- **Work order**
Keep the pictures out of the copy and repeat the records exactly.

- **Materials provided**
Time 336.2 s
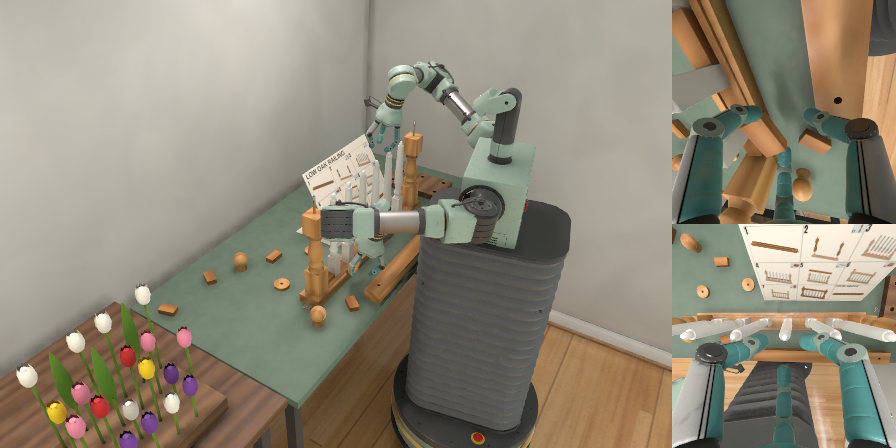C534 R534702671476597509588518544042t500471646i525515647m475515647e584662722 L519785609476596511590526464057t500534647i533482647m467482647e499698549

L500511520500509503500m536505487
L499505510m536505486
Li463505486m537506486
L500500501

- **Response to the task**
Time 336.2 s
C534 R534702671476597509588518544042t500471646i525515647m475515647e584662722 L519785609476596511590526464057t500534647i533482647m467482647e499698549

L500511520500509503500m536505487
L499505510m536505486
Li463505486m537506486
L500500501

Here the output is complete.